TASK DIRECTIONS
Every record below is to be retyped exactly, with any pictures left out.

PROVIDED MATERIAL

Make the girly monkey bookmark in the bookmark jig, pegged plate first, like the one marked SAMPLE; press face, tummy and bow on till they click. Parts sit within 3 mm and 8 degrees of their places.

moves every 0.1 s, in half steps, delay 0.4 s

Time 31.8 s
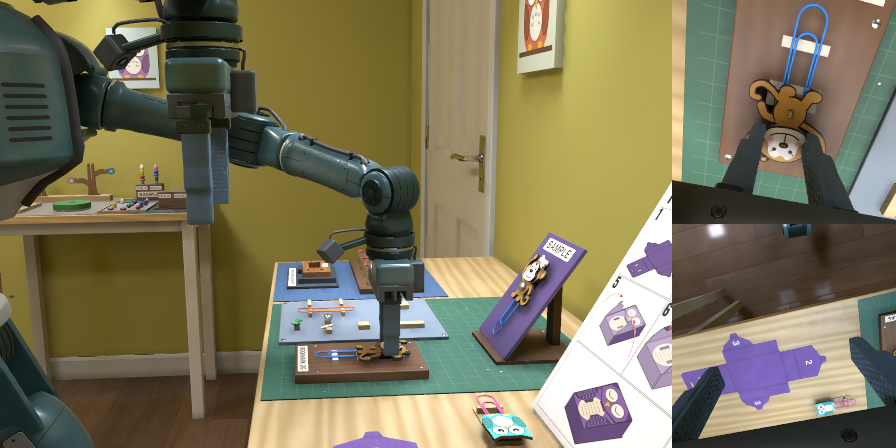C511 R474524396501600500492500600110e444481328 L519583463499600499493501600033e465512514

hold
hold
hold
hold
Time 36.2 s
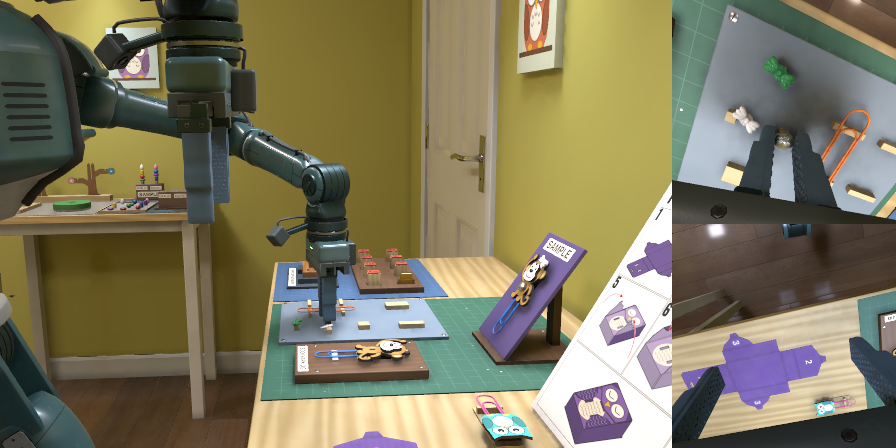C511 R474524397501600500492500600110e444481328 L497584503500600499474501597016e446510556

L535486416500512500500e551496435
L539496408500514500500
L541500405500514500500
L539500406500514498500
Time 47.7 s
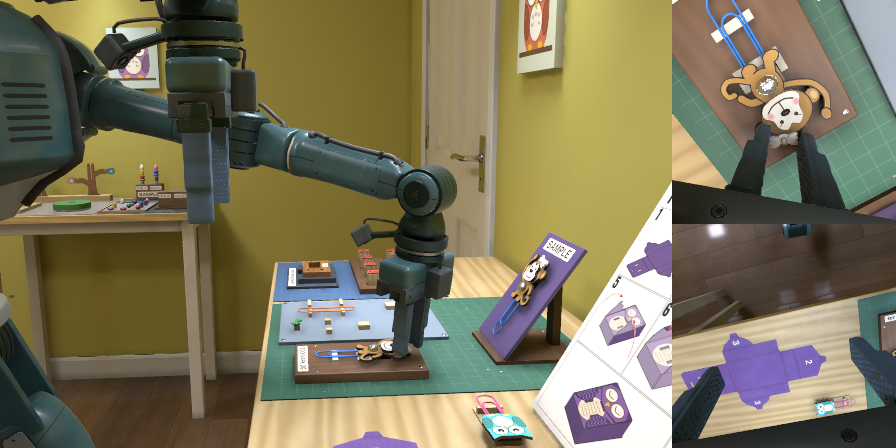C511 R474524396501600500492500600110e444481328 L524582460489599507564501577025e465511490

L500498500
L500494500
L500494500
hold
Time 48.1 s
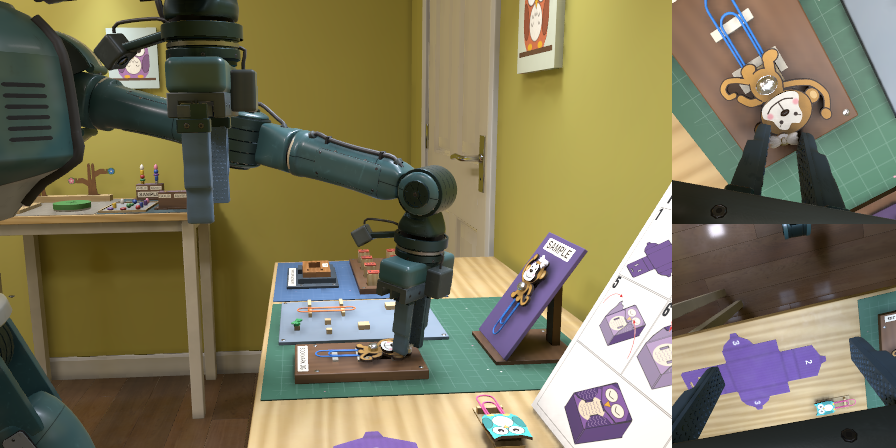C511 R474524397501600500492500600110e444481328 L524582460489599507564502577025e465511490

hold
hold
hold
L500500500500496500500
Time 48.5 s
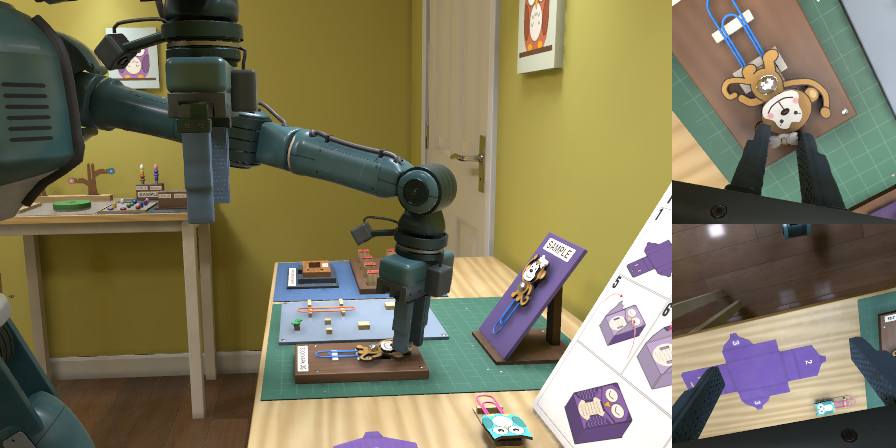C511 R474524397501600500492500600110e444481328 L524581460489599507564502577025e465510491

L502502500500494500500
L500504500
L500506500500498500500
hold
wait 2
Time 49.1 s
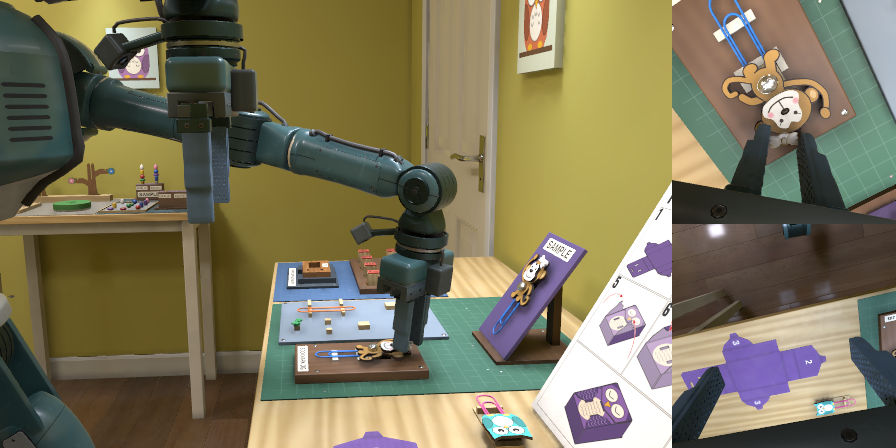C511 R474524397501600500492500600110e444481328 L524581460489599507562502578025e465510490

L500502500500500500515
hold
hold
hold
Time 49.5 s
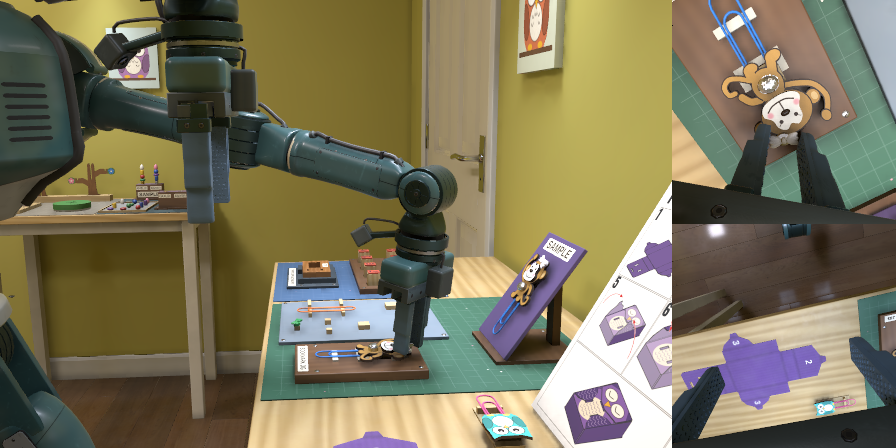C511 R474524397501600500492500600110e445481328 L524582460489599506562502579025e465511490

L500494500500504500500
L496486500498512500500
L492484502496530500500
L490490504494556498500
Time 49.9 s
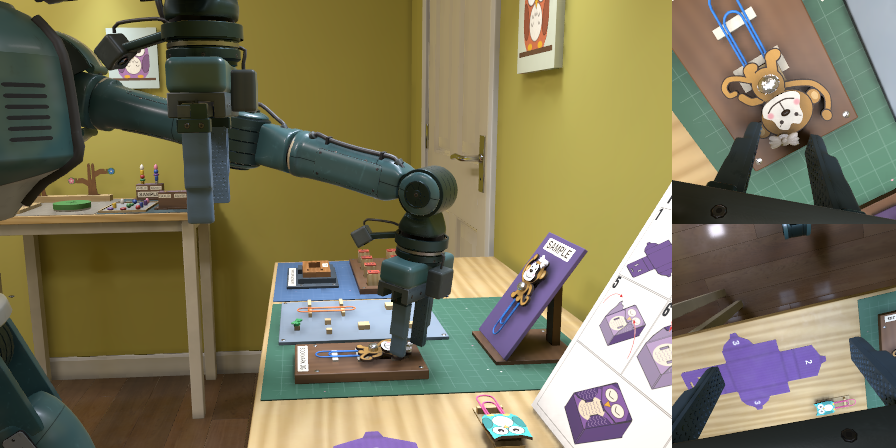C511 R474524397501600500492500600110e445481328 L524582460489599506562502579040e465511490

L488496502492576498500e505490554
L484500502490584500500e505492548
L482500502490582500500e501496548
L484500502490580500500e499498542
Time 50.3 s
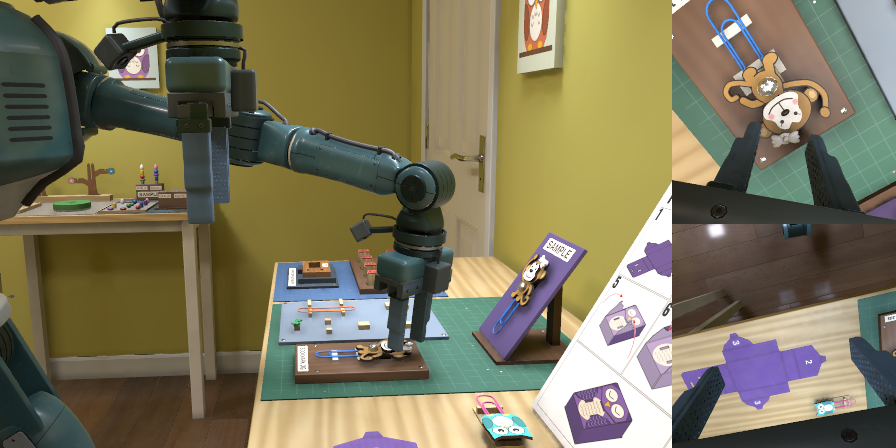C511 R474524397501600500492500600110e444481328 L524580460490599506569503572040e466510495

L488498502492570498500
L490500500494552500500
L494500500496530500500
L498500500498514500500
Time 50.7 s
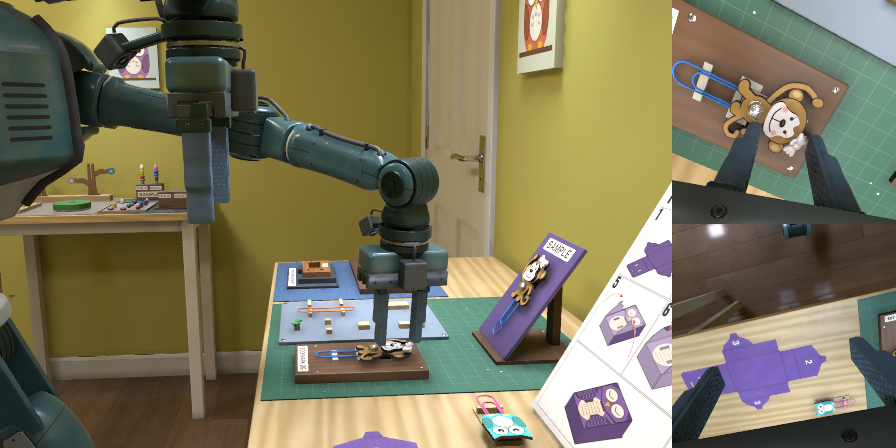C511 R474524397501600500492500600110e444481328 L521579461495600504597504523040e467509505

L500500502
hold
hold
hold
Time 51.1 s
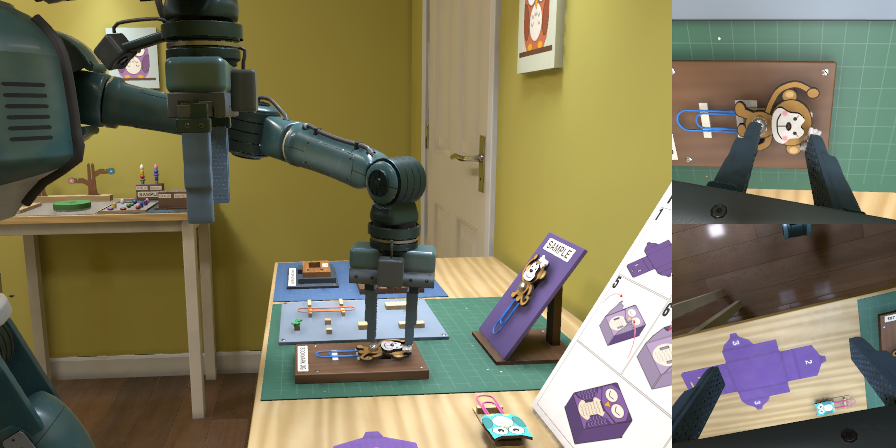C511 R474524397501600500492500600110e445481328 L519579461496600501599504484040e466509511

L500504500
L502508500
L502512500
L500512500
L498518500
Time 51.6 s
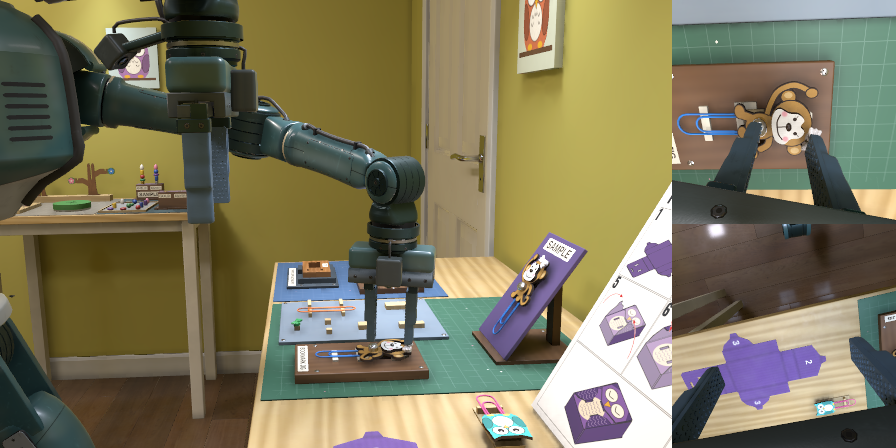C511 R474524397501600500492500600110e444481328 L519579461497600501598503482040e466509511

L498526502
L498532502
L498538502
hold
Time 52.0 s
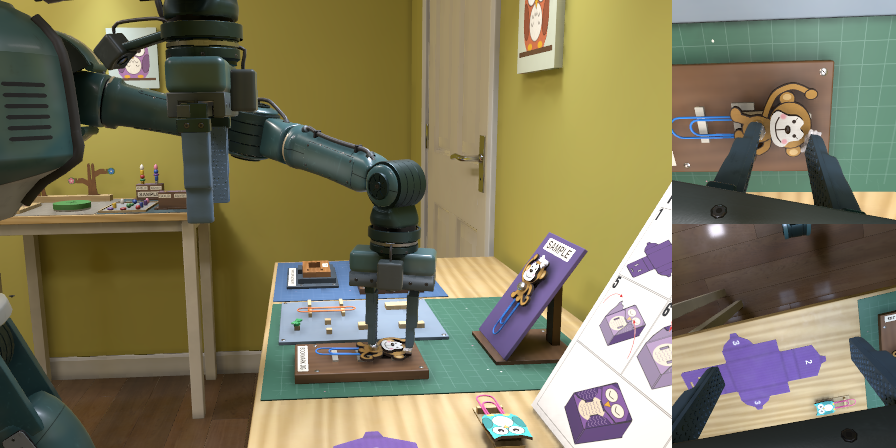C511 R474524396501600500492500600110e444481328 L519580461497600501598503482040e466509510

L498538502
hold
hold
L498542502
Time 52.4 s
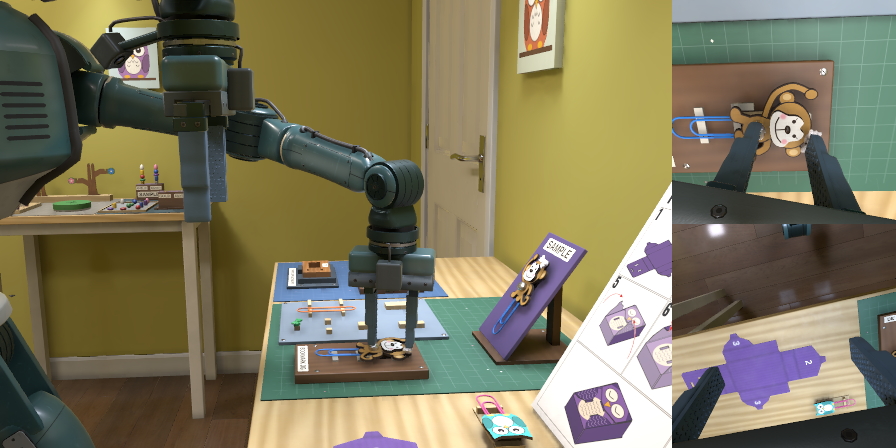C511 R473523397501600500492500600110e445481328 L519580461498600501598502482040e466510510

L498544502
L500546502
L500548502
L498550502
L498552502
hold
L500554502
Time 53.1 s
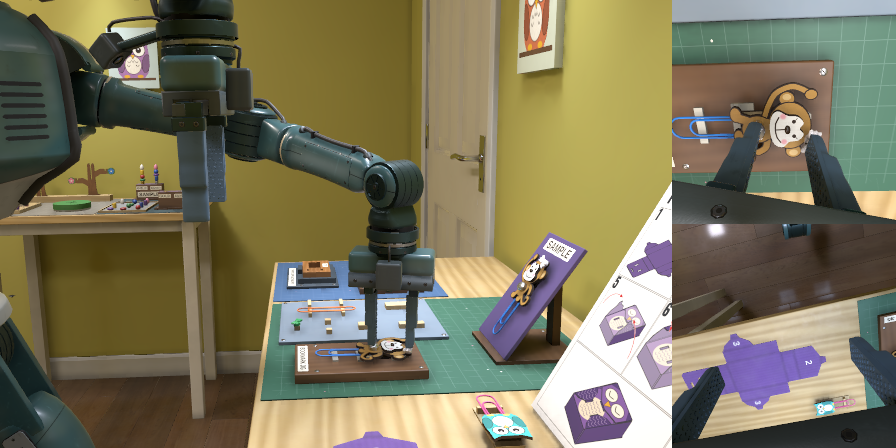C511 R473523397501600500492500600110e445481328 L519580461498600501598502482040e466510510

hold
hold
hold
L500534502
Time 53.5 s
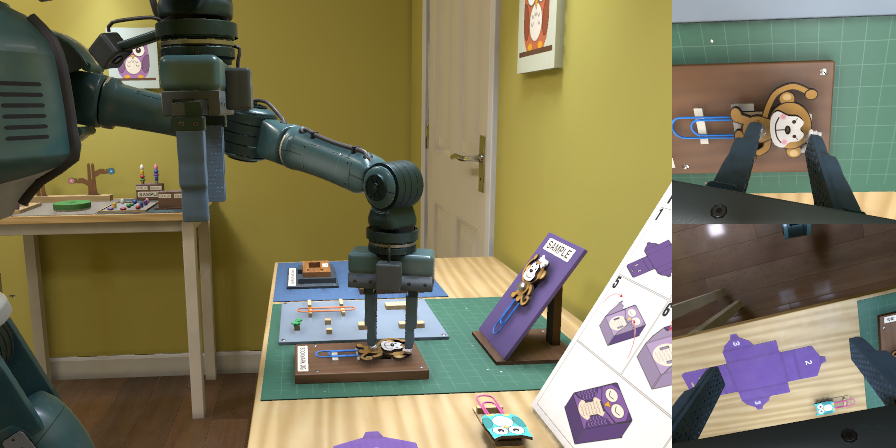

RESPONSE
Make the girly monkey bookmark in the bookmark jig, pegged plate first, like the one marked SAMPLE; press face, tummy and bow on till they click. Parts sit within 3 mm and 8 degrees of their places.

moves every 0.1 s, in half steps, delay 0.4 s

Time 31.8 s
C511 R474524396501600500492500600110e444481328 L519583463499600499493501600033e465512514

hold
hold
hold
hold
Time 36.2 s
C511 R474524397501600500492500600110e444481328 L497584503500600499474501597016e446510556

L535486416500512500500e551496435
L539496408500514500500
L541500405500514500500
L539500406500514498500
Time 47.7 s
C511 R474524396501600500492500600110e444481328 L524582460489599507564501577025e465511490

L500498500
L500494500
L500494500
hold
Time 48.1 s
C511 R474524397501600500492500600110e444481328 L524582460489599507564502577025e465511490

hold
hold
hold
L500500500500496500500
Time 48.5 s
C511 R474524397501600500492500600110e444481328 L524581460489599507564502577025e465510491

L502502500500494500500
L500504500
L500506500500498500500
hold
wait 2
Time 49.1 s
C511 R474524397501600500492500600110e444481328 L524581460489599507562502578025e465510490

L500502500500500500515
hold
hold
hold
Time 49.5 s
C511 R474524397501600500492500600110e445481328 L524582460489599506562502579025e465511490

L500494500500504500500
L496486500498512500500
L492484502496530500500
L490490504494556498500
Time 49.9 s
C511 R474524397501600500492500600110e445481328 L524582460489599506562502579040e465511490

L488496502492576498500e505490554
L484500502490584500500e505492548
L482500502490582500500e501496548
L484500502490580500500e499498542
Time 50.3 s
C511 R474524397501600500492500600110e444481328 L524580460490599506569503572040e466510495

L488498502492570498500
L490500500494552500500
L494500500496530500500
L498500500498514500500
Time 50.7 s
C511 R474524397501600500492500600110e444481328 L521579461495600504597504523040e467509505

L500500502
hold
hold
hold
Time 51.1 s
C511 R474524397501600500492500600110e445481328 L519579461496600501599504484040e466509511

L500504500
L502508500
L502512500
L500512500
L498518500
Time 51.6 s
C511 R474524397501600500492500600110e444481328 L519579461497600501598503482040e466509511

L498526502
L498532502
L498538502
hold
Time 52.0 s
C511 R474524396501600500492500600110e444481328 L519580461497600501598503482040e466509510

L498538502
hold
hold
L498542502
Time 52.4 s
C511 R473523397501600500492500600110e445481328 L519580461498600501598502482040e466510510

L498544502
L500546502
L500548502
L498550502
L498552502
hold
L500554502
Time 53.1 s
C511 R473523397501600500492500600110e445481328 L519580461498600501598502482040e466510510

hold
hold
hold
L500534502
Time 53.5 s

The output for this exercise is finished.